Я оторопел. Если бы знал комиссар, какая беда грозит моему дзоту!.. А рассказать — значит подвести Левку Лузгина. Ладно, как-нибудь извернусь…

— Рассчитывал, дня два хоть дадите. Незавершенки много…

Комиссар посмотрел в упор, сказ глухо:

— Ты когда живешь? Немцы прорвались к Волге. На двух участках. Значит, японцы вот-вот здесь полезут. Где я возьму тебе эти дни? Действуй!

Эх, если бы не Корзун с его предсказаниями… Пожалуй, мы уложились бы в срок. Теперь одна надежда на Левку. Только бы привез он завтра скобы. А комиссар дал людей.

— Нет, нет. Людей не будет. Работы завтра всем хватит. Управляйся своими. В обед зайду к тебе. Ну, действуй, Савин! — Он выпрямился, протянул руку: — Действуй!

2

На другой день я повел взвод на рубеж. Это был обычный взвод минометного полка, сформированного на втором году войны. Люди попали сюда не из военкоматов, а из разных частей, пройдя многие фильтры. Самых грамотных взяли на командирские курсы, в полковые разведчики, радисты, писаря. Кого-то отсортировали в дивизионе и в батарее, каких-то уцелевших грамотеев. А у кого и со здоровьем похуже, и образование — расписаться умеет, и ладно — куда их? К нам, командирам огневых взводов.

Огневой взвод — всего двенадцать человек, два минометных расчета — оставила на рубеже наша батарея. Два других взвода, вместе с комбатом, отбыли в Даурский гарнизон готовить зимние жилища, на случай, если не придется здесь воевать.

Шел я сзади и чуть сбоку, чтобы видеть всех, а они брели передо мной по холодной осенней степи, эти неполные два расчета, построенные в колонну по два.
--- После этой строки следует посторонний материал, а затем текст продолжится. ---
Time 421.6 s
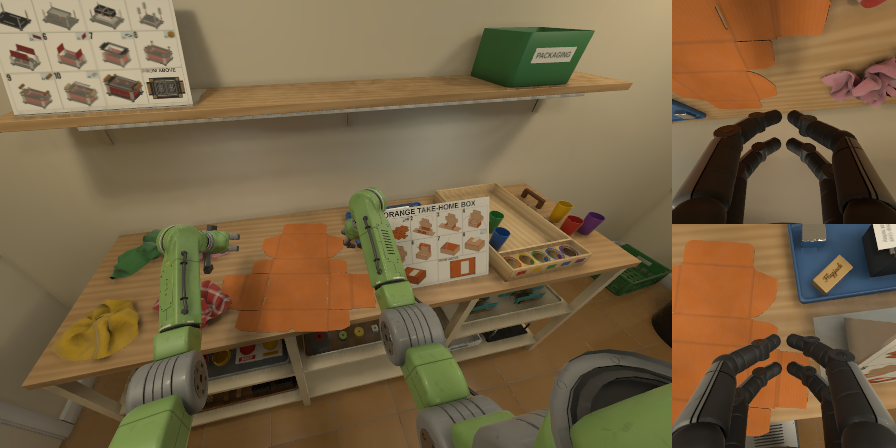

Ближе всех ко мне, замыкающим, шел Грунюшкин. Он сутулился в своей не просохшей за ночь шинели, высоко открывавшей худые ноги в обмотках, нет-нет оборачивался, голубые глаза его, как всегда, слезились. Рядом, стараясь выглядеть заправским воякой, семенил Печников, веснушчатый парнишка семнадцати лет. Его, новичка, еще по-детски радовали военная форма, оружие и сознание, что он — солдат.

Эти двое вызывали у меня острую жалость. Грунюшкин своей тихой безответностью, постоянно катящейся слезой и спрятанным в глазах страданием: жена его погибла под бомбежкой, а дети — мальчик и девочка — остались на Смоленщине, занятой немцами. Печников же был в чем-то еще ребенком и не созрел для военной службы. Забавлялся гильзами, винтиками, гайками, да и сил у него, как у мальчишки. Поэтому, а может быть, потому, что многие вещи называл он ласково-уменьшительно — «котелочек», «винтовочка», «пилоточка», — во взводе прозвали его «красноармейчик».